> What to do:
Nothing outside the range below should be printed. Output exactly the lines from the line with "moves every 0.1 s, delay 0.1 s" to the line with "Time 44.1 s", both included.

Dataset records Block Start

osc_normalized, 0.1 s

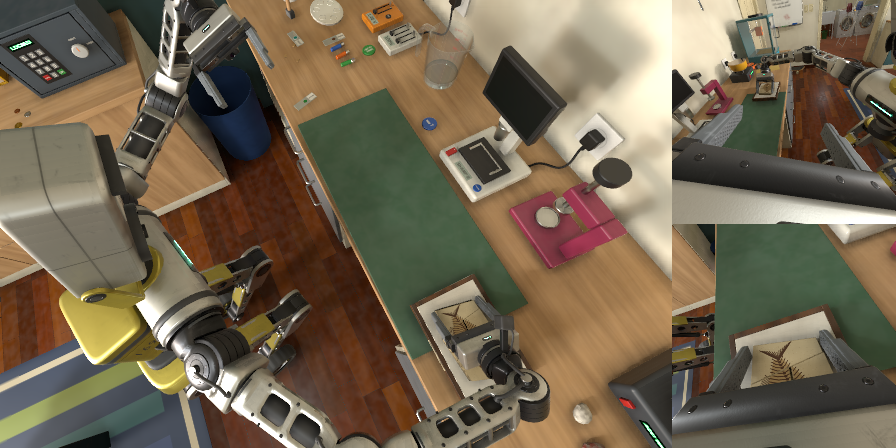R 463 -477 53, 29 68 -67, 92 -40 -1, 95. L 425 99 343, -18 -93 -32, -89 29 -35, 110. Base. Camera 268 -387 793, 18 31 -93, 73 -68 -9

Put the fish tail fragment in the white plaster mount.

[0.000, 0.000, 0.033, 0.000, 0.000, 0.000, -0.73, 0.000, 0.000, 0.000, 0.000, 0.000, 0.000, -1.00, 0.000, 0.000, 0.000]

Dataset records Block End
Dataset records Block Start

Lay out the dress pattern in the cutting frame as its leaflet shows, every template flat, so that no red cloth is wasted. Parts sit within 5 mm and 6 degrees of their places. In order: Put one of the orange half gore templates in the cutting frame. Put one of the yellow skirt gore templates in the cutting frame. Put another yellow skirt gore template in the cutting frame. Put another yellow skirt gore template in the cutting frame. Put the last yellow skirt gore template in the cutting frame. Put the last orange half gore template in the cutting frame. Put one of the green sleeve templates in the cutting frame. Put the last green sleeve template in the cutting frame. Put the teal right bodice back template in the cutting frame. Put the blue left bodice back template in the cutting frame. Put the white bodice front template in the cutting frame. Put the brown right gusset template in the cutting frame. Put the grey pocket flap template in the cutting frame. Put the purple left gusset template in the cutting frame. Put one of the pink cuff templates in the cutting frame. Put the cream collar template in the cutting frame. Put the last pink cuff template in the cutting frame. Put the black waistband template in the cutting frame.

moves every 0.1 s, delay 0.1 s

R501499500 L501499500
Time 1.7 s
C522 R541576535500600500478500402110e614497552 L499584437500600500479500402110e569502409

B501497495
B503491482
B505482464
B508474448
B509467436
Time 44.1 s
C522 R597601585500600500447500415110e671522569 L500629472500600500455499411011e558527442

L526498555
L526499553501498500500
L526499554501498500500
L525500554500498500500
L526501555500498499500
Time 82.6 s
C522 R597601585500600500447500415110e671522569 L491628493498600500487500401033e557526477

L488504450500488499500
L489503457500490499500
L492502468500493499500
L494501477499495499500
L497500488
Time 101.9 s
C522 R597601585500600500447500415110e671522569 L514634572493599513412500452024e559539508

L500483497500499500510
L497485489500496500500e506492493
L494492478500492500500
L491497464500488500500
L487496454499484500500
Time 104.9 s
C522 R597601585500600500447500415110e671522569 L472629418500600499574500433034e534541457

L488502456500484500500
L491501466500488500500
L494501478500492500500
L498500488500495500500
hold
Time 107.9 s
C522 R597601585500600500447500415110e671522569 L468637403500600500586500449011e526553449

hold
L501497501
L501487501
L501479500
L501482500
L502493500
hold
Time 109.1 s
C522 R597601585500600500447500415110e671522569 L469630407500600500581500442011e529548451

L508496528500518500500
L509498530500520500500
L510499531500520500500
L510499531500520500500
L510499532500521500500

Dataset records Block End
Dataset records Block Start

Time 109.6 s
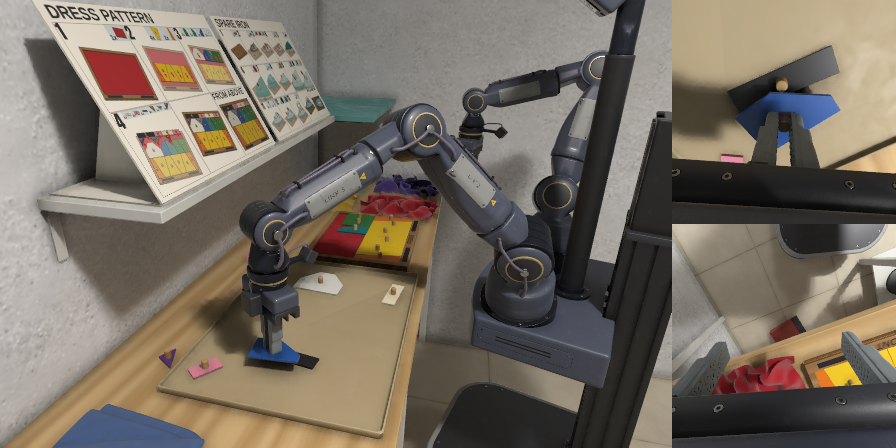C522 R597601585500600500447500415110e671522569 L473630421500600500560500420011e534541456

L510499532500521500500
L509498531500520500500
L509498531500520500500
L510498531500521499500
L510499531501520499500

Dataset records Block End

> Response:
moves every 0.1 s, delay 0.1 s

R501499500 L501499500
Time 1.7 s
C522 R541576535500600500478500402110e614497552 L499584437500600500479500402110e569502409

B501497495
B503491482
B505482464
B508474448
B509467436
Time 44.1 s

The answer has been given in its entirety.